A few weeks ago, the Supreme Court ruled that former President Donald Trump has partial immunity from criminal prosecution for actions he took while in office. While this may be true under US law, if there’s one thing the past few weeks have shown conclusively, it’s that Trump enjoys complete immunity from political law.
This is both good news and bad news for Trump supporters.
For a variety of reasons, my social circles tend to lean left politically, and as a result, I often hang out with fun people who live in completely different political worlds, all of whom know what I do for a living and frequently ask me for my opinion on how the right sees things.
I remember well their jubilation when Trump was convicted of 34 felonies in May. A convicted felon plummets in the polls, they reasoned, and surely the public wouldn’t elect him. A few of them came up to me and asked how a conviction would affect the 2024 election.
They were shocked when I honestly told them that a guilty conviction would have no effect on the race.
If the polls are to be believed, his opponent’s television gaffe did not do Trump much good.

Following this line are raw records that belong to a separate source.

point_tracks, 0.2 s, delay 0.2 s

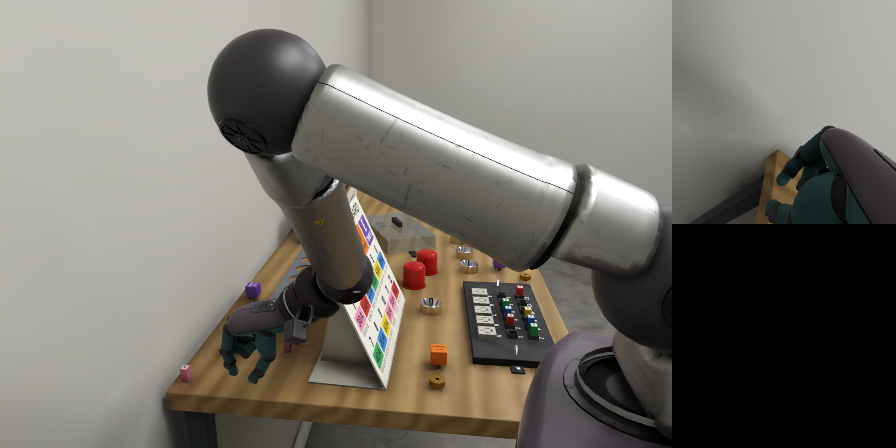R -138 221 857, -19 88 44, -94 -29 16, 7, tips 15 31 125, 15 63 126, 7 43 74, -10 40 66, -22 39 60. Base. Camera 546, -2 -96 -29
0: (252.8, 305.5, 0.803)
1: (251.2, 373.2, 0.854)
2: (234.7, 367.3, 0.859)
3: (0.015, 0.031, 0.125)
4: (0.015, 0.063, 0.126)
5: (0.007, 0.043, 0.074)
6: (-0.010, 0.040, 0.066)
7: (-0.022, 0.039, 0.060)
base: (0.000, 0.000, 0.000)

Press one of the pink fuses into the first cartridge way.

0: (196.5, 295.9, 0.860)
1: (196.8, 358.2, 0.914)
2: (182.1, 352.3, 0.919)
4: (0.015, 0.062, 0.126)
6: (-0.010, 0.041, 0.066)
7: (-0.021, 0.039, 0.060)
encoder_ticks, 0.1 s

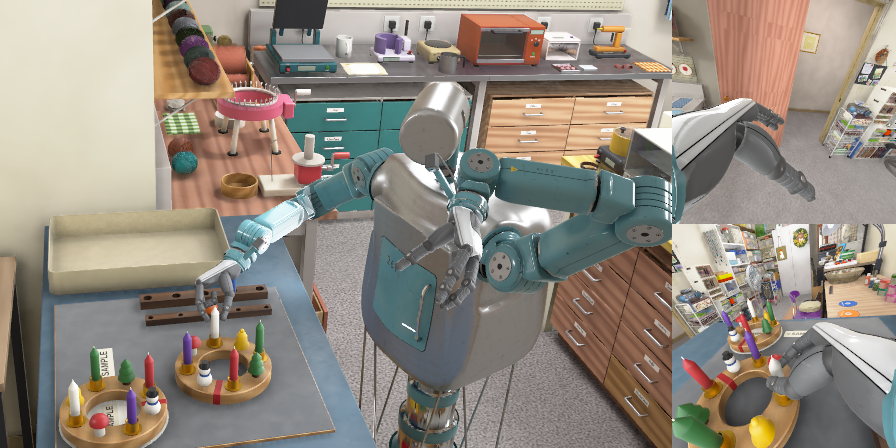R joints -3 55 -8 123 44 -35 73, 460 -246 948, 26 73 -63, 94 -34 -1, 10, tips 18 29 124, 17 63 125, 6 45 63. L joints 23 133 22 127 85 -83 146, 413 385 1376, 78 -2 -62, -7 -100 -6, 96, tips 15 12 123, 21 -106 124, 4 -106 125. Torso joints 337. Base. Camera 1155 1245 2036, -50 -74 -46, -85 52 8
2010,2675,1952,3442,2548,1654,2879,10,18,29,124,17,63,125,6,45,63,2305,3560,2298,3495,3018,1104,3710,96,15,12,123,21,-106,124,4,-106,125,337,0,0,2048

For anyone who has followed politics for the past decade or more, it is certainly quite shocking that 20+ felony convictions have no impact on a presidential election. Have Anyone who has followed politics over the past decade should not be surprised that this will have no impact, especially on Trump.

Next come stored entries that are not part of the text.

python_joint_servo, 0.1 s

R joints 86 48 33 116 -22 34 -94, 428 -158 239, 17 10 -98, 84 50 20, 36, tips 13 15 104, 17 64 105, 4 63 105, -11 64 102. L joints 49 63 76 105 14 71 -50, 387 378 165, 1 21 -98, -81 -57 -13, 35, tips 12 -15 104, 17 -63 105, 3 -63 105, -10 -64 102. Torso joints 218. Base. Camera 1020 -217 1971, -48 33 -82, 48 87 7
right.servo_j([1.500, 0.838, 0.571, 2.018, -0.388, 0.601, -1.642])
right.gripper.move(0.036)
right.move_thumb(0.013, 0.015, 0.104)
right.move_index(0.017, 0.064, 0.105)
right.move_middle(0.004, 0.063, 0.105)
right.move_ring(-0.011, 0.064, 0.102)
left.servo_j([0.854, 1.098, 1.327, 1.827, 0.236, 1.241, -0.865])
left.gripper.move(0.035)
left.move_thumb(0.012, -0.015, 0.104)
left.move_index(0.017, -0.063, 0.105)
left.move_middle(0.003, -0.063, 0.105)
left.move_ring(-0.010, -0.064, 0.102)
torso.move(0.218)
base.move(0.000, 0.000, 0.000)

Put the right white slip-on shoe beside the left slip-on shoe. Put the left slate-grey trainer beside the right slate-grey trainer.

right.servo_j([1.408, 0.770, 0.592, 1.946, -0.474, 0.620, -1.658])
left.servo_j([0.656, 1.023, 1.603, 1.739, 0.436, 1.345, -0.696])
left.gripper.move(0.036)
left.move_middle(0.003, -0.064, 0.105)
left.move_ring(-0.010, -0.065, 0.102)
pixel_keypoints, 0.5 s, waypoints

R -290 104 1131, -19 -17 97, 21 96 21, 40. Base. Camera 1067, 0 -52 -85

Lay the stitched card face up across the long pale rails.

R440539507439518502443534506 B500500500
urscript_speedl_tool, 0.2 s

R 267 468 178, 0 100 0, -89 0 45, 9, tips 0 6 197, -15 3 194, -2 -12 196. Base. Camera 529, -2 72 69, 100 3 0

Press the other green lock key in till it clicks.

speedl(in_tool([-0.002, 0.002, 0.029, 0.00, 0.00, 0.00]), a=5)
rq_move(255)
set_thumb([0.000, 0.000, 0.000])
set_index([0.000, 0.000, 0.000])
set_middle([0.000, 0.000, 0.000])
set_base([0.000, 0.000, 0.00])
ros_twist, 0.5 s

Trump has always been more or less exempt from the rules that have governed American politics since World War II: other candidates’ steep declines in the polls have no effect on him.
That was true in 2016, and it’s even more true now that Trump was actually elected president and served four years. For better or worse, there is almost no one in America today who doesn’t have a pretty specific view of Trump. The number of people with a flexible view of the most polarizing figure in modern political history is incredibly small, and getting smaller. After the past decade, it’s pretty hard to think of anything about Trump that would surprise Americans.
And how did the American people react to Trump’s conviction?… Hardly anything. According to the RealClearPolitics polling average, Trump had an average lead over Biden of 0.8 points on May 31. A week later, that lead remained at 0.8 points. If you believe the polls, his conviction literally had no impact.
Unfortunately for Trump’s supporters, this appears to be a two-way street: Two events have happened in the past three weeks that would have boosted any other politician’s approval ratings by double digits.
The first of these, of course, was the June 27 debate between Trump and Biden, which was panned by everyone, including Biden himself, as a major failure for Biden.
But calling it a “fiasco” is an injustice to the fiasco. The first debate between Barack Obama and Mitt Romney was a fiasco. Biden’s performance was anything but. Not only did Biden lose, but he spent 90 minutes live exposing his weaknesses: his age and visible senility, in a highly embarrassing way. His performance was so spectacular that partisan Democrats on CNN and MSNBC have almost uniformly spent the last three weeks on the air trying to convince Biden to drop out of the race.
But if the polls are to be believed, the collapse of his televised opponents doesn’t seem to have done Trump much favor. The last pre-debate poll came in on June 28, when Trump held a 1.9-point lead in the RCP average. A week later, Trump’s lead had fallen to 3.3 points. That’s a change, but it’s so slight that it could be explained away as statistical noise.
Compare this public reaction to Michael Dukakis’ relatively mild response to the question of whether he would support the death penalty if someone killed his wife. Dukakis’s answer was essentially well thought out and clearly stated. It was out of step with what Americans thought, and as a result, George H.W. Bush 4-point lead Pre-debate polls showed They opened up a 17-point lead Post-debate polls showed the Republicans winning, effectively ending the election.
By comparison, the fact that Biden’s 90-minute “Weekend at Bernie’s” performance may have moved the polls by a percentage point is nothing short of astonishing.
Similarly, the old rules of politics would have predicted that a candidate who survived an assassination attempt would enjoy a significant (at least temporary) boost in the polls, especially given the iconic image of Trump, bloodied-faced, pumping his fist into the crowd and mouthing, “Fight! Fight! Fight!”
Historical comparisons here are obviously scarce, but the only similarity we have suggests that Trump should have seen a significant boost in approval ratings. When John Hinckley attempted to assassinate Reagan in March 1981, Reagan’s approval ratings soared from the low 50s to the high 60s. It remained that way for most of the year..
In contrast, the assassination attempt on Trump appears to have had little impact on the race: Two polls based on interviews conducted after the assassination attempt gave Trump leads of 2 and 4 points, respectively. The exact same results as in the polls conducted before the assassination attempt.
The usual caveats apply here: there is good reason to believe that polling is an increasingly imperfect science, and we should also be mindful that, as the 2016 and 2020 elections demonstrated, a swing of one or two points can make a big difference in electoral vote totals.
But with Trump, it’s clear that there hasn’t been any seismic shift in public opinion at this point that has affected nearly every other politician: People know who Trump is, and they’ve already made up their minds about him. That’s it.
For better or worse, all the rules of politics don’t apply to Trump.